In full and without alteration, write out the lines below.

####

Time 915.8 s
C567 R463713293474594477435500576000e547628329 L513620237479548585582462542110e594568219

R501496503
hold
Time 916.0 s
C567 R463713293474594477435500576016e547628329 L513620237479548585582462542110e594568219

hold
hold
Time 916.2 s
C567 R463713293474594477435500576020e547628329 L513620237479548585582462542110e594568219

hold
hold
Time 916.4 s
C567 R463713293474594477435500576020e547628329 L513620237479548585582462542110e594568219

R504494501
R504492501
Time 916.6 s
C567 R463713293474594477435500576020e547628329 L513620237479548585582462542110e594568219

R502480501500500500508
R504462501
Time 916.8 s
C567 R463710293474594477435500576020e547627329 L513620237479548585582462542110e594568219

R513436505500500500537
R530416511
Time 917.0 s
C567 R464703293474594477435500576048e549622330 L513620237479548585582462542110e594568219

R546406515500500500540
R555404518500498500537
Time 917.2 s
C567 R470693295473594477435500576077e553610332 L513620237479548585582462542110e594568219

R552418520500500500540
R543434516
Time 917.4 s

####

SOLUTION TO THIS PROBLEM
Time 915.8 s
C567 R463713293474594477435500576000e547628329 L513620237479548585582462542110e594568219

R501496503
hold
Time 916.0 s
C567 R463713293474594477435500576016e547628329 L513620237479548585582462542110e594568219

hold
hold
Time 916.2 s
C567 R463713293474594477435500576020e547628329 L513620237479548585582462542110e594568219

hold
hold
Time 916.4 s
C567 R463713293474594477435500576020e547628329 L513620237479548585582462542110e594568219

R504494501
R504492501
Time 916.6 s
C567 R463713293474594477435500576020e547628329 L513620237479548585582462542110e594568219

R502480501500500500508
R504462501
Time 916.8 s
C567 R463710293474594477435500576020e547627329 L513620237479548585582462542110e594568219

R513436505500500500537
R530416511
Time 917.0 s
C567 R464703293474594477435500576048e549622330 L513620237479548585582462542110e594568219

R546406515500500500540
R555404518500498500537
Time 917.2 s
C567 R470693295473594477435500576077e553610332 L513620237479548585582462542110e594568219

R552418520500500500540
R543434516
Time 917.4 s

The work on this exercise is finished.